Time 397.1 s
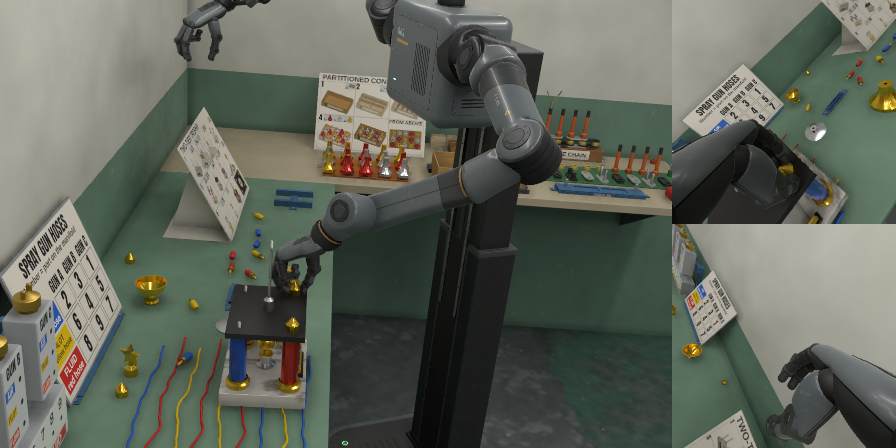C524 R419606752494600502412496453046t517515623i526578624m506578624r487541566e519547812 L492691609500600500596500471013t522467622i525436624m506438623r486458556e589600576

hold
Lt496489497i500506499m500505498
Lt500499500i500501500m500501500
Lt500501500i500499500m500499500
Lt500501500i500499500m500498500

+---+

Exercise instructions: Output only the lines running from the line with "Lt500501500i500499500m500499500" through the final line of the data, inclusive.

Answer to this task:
Lt500501500i500499500m500499500
Lt500501500i500499500m500498500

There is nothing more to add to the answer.